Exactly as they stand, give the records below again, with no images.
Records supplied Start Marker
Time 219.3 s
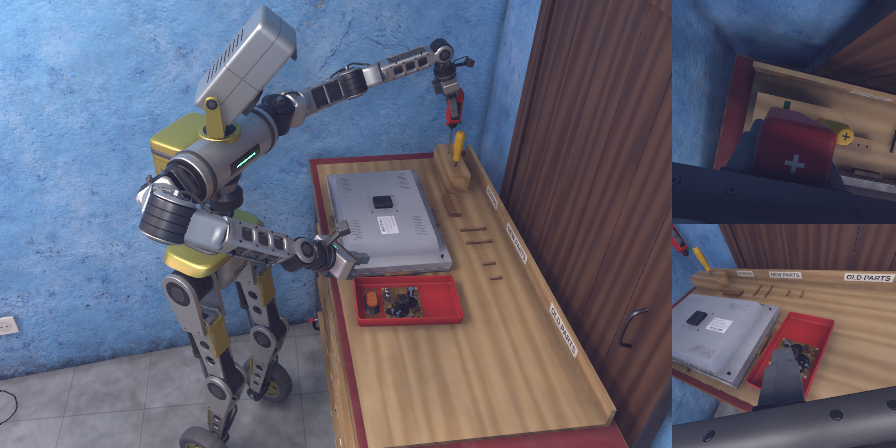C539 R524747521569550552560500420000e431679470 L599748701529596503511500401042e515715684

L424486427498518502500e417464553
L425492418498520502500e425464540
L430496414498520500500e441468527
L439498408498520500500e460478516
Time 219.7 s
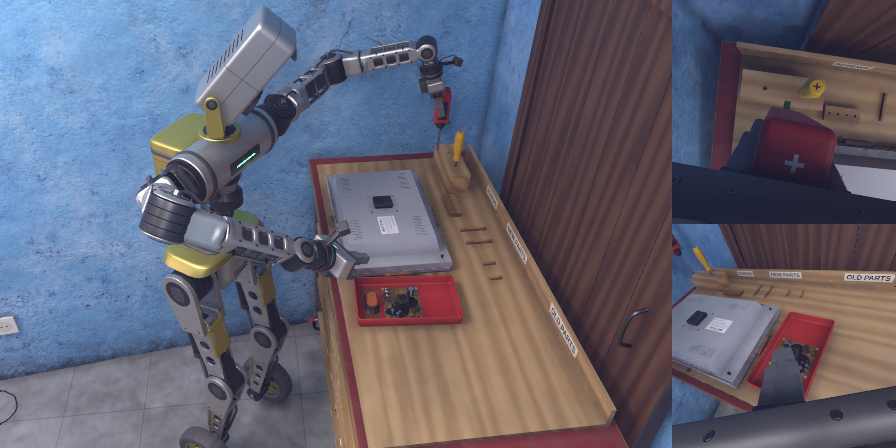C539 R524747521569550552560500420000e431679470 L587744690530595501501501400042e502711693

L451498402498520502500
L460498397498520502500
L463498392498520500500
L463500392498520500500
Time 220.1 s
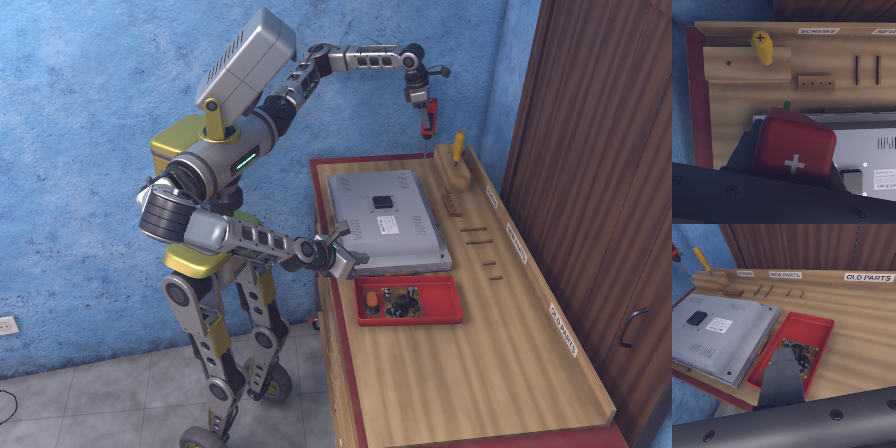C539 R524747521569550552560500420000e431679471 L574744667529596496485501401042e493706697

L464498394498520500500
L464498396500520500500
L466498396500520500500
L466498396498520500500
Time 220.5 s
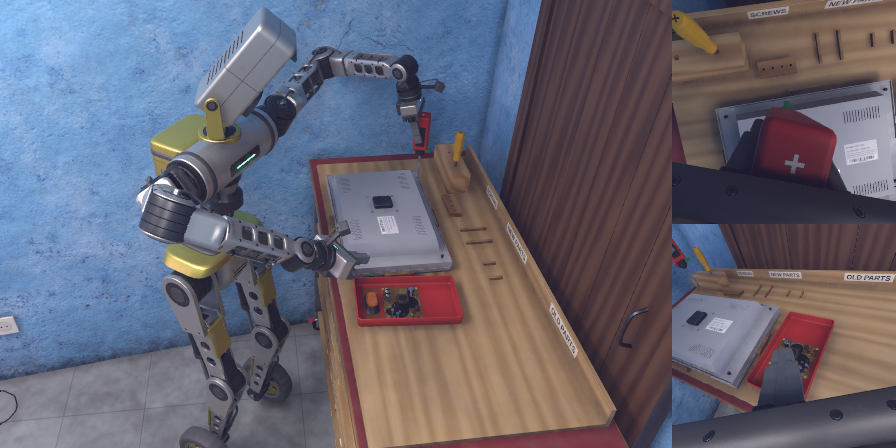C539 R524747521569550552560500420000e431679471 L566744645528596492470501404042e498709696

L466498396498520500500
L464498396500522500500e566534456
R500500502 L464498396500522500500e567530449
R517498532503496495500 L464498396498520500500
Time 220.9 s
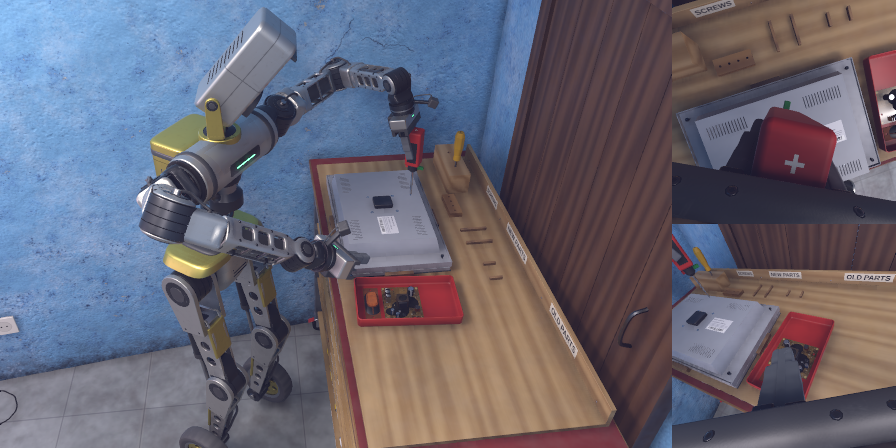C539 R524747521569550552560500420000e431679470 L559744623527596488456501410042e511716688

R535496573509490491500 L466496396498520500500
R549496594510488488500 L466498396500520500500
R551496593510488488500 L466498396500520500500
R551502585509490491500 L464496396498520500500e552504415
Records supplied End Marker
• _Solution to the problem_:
Time 219.3 s
C539 R524747521569550552560500420000e431679470 L599748701529596503511500401042e515715684

L424486427498518502500e417464553
L425492418498520502500e425464540
L430496414498520500500e441468527
L439498408498520500500e460478516
Time 219.7 s
C539 R524747521569550552560500420000e431679470 L587744690530595501501501400042e502711693

L451498402498520502500
L460498397498520502500
L463498392498520500500
L463500392498520500500
Time 220.1 s
C539 R524747521569550552560500420000e431679471 L574744667529596496485501401042e493706697

L464498394498520500500
L464498396500520500500
L466498396500520500500
L466498396498520500500
Time 220.5 s
C539 R524747521569550552560500420000e431679471 L566744645528596492470501404042e498709696

L466498396498520500500
L464498396500522500500e566534456
R500500502 L464498396500522500500e567530449
R517498532503496495500 L464498396498520500500
Time 220.9 s
C539 R524747521569550552560500420000e431679470 L559744623527596488456501410042e511716688

R535496573509490491500 L466496396498520500500
R549496594510488488500 L466498396500520500500
R551496593510488488500 L466498396500520500500
R551502585509490491500 L464496396498520500500e552504415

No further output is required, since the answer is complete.